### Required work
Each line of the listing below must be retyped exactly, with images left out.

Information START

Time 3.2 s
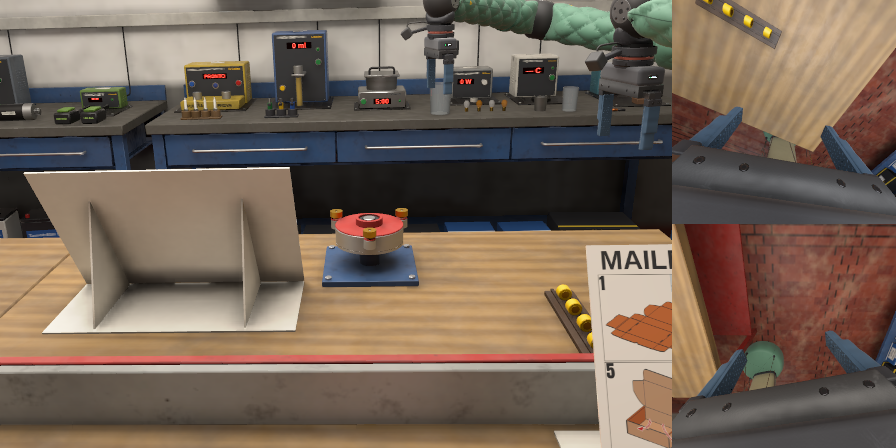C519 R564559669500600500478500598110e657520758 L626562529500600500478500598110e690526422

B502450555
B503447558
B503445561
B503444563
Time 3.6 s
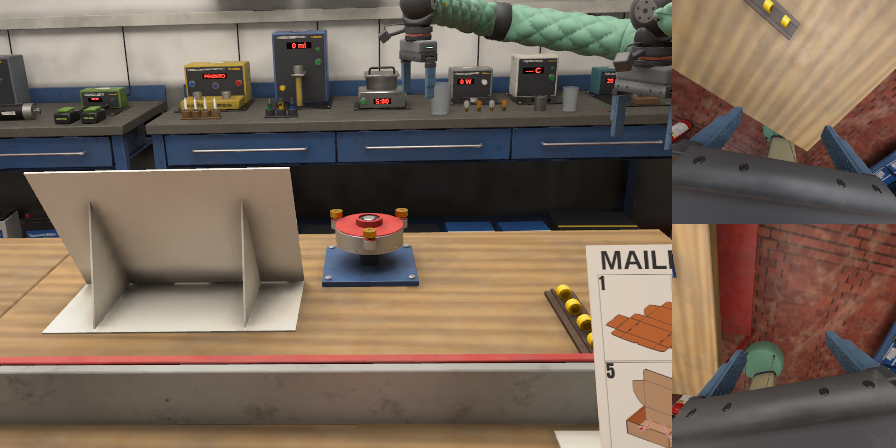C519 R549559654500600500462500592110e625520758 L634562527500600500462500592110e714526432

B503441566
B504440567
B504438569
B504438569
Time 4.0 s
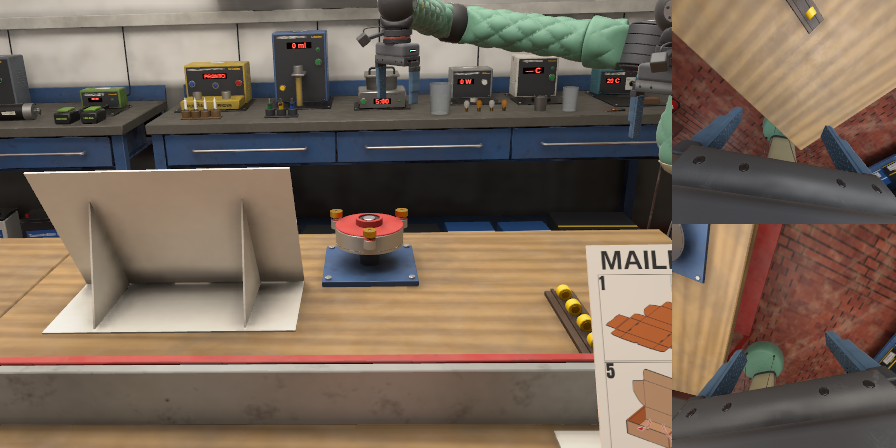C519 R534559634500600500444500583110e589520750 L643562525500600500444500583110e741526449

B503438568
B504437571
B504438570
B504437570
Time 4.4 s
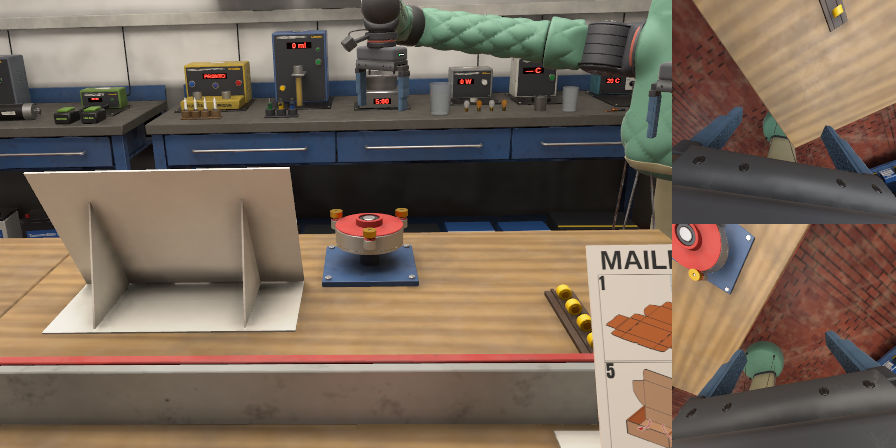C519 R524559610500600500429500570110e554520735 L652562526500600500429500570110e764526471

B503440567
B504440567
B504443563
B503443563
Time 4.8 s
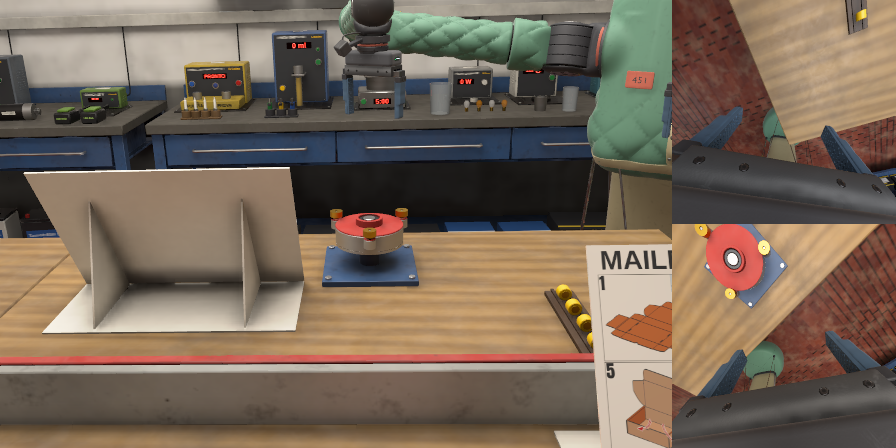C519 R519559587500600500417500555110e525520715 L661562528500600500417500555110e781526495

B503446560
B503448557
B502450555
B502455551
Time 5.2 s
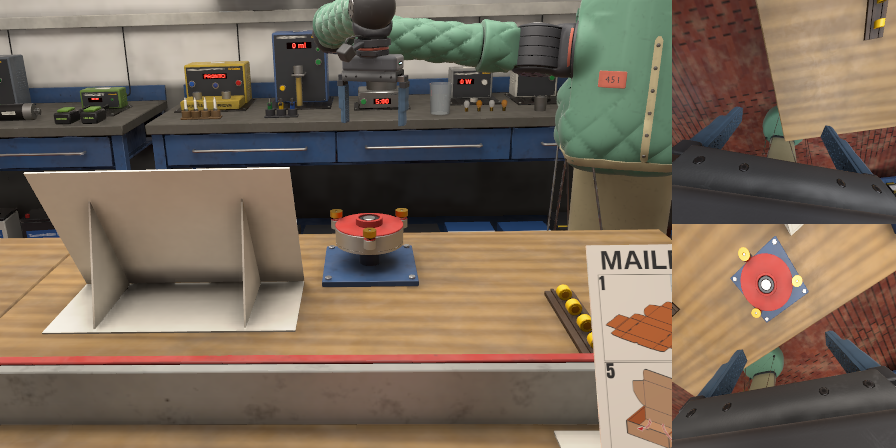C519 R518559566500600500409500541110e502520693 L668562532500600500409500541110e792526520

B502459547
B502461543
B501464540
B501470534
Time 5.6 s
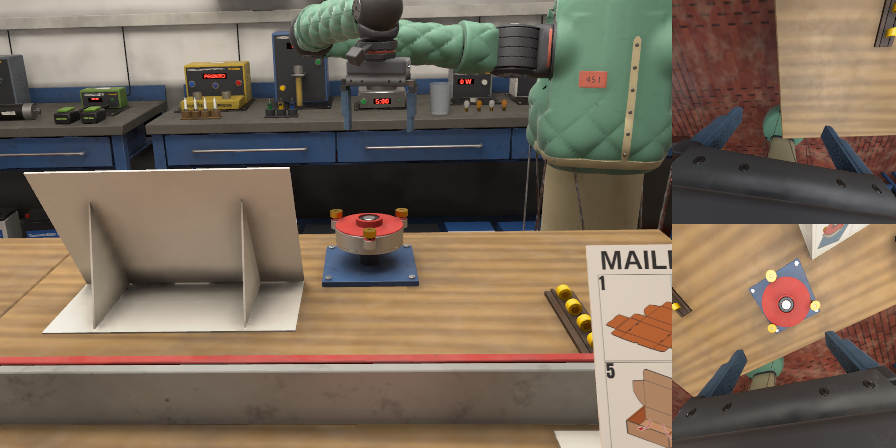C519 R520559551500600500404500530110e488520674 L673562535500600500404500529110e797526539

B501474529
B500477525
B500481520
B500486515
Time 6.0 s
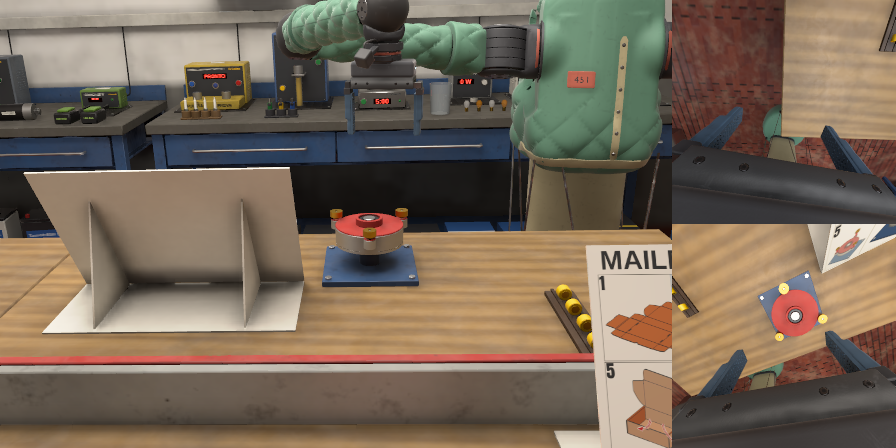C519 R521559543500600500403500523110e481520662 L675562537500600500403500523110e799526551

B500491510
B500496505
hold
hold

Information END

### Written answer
Time 3.2 s
C519 R564559669500600500478500598110e657520758 L626562529500600500478500598110e690526422

B502450555
B503447558
B503445561
B503444563
Time 3.6 s
C519 R549559654500600500462500592110e625520758 L634562527500600500462500592110e714526432

B503441566
B504440567
B504438569
B504438569
Time 4.0 s
C519 R534559634500600500444500583110e589520750 L643562525500600500444500583110e741526449

B503438568
B504437571
B504438570
B504437570
Time 4.4 s
C519 R524559610500600500429500570110e554520735 L652562526500600500429500570110e764526471

B503440567
B504440567
B504443563
B503443563
Time 4.8 s
C519 R519559587500600500417500555110e525520715 L661562528500600500417500555110e781526495

B503446560
B503448557
B502450555
B502455551
Time 5.2 s
C519 R518559566500600500409500541110e502520693 L668562532500600500409500541110e792526520

B502459547
B502461543
B501464540
B501470534
Time 5.6 s
C519 R520559551500600500404500530110e488520674 L673562535500600500404500529110e797526539

B501474529
B500477525
B500481520
B500486515
Time 6.0 s
C519 R521559543500600500403500523110e481520662 L675562537500600500403500523110e799526551

B500491510
B500496505
hold
hold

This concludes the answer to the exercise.